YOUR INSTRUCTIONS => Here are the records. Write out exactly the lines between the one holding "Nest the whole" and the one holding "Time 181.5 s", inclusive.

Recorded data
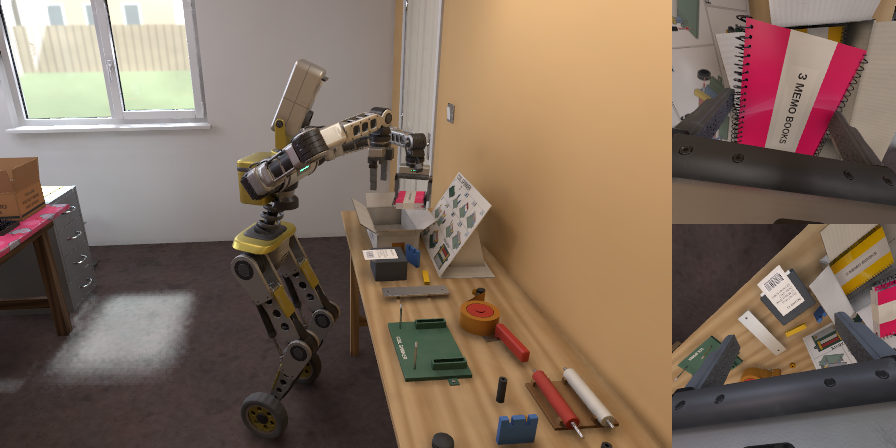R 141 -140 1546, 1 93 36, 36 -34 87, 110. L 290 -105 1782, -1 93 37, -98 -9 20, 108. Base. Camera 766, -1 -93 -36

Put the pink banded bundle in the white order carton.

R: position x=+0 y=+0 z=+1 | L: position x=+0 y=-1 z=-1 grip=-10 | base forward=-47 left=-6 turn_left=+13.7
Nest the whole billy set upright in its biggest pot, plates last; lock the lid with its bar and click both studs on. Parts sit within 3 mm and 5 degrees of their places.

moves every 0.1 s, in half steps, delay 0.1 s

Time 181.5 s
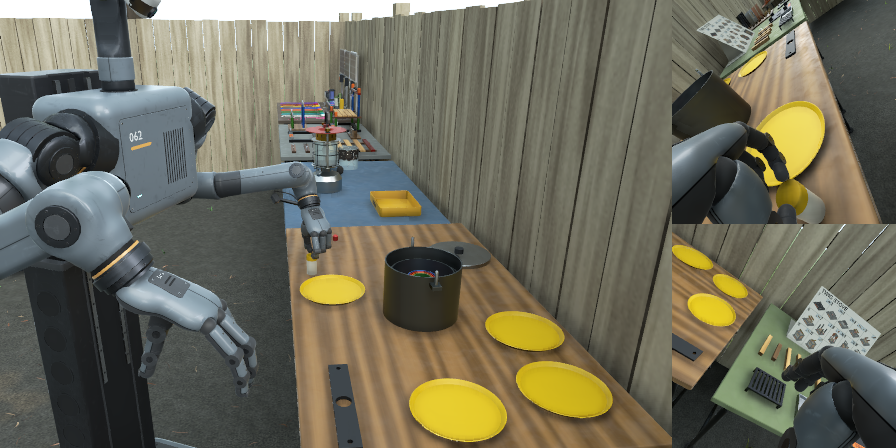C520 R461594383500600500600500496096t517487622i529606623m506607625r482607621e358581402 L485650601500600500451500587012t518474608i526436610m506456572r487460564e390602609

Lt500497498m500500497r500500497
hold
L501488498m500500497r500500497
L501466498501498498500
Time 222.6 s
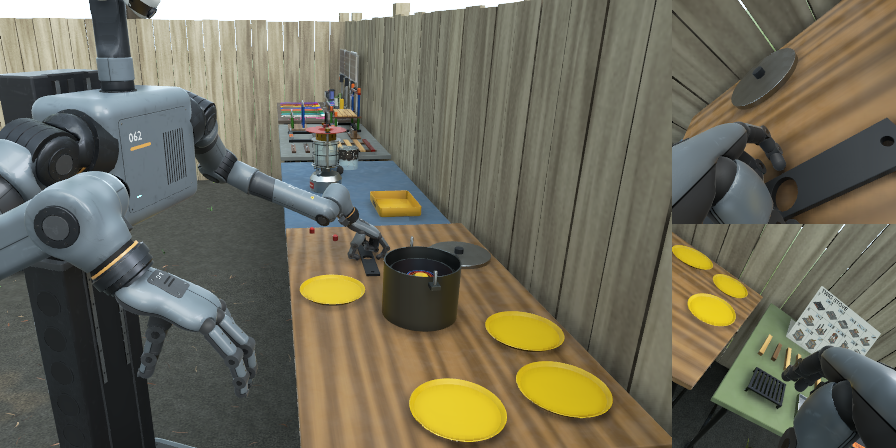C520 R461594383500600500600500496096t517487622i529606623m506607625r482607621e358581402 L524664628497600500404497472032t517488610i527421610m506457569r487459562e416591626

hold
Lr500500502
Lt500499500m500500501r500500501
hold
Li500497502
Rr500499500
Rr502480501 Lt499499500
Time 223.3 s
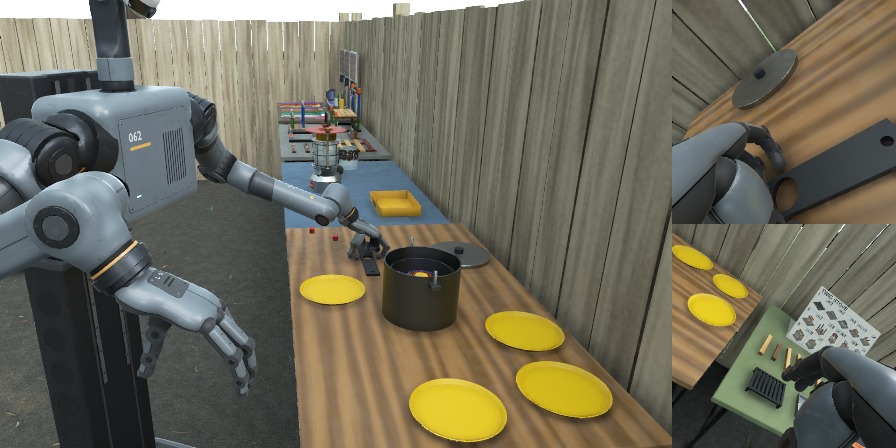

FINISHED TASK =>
Nest the whole billy set upright in its biggest pot, plates last; lock the lid with its bar and click both studs on. Parts sit within 3 mm and 5 degrees of their places.

moves every 0.1 s, in half steps, delay 0.1 s

Time 181.5 s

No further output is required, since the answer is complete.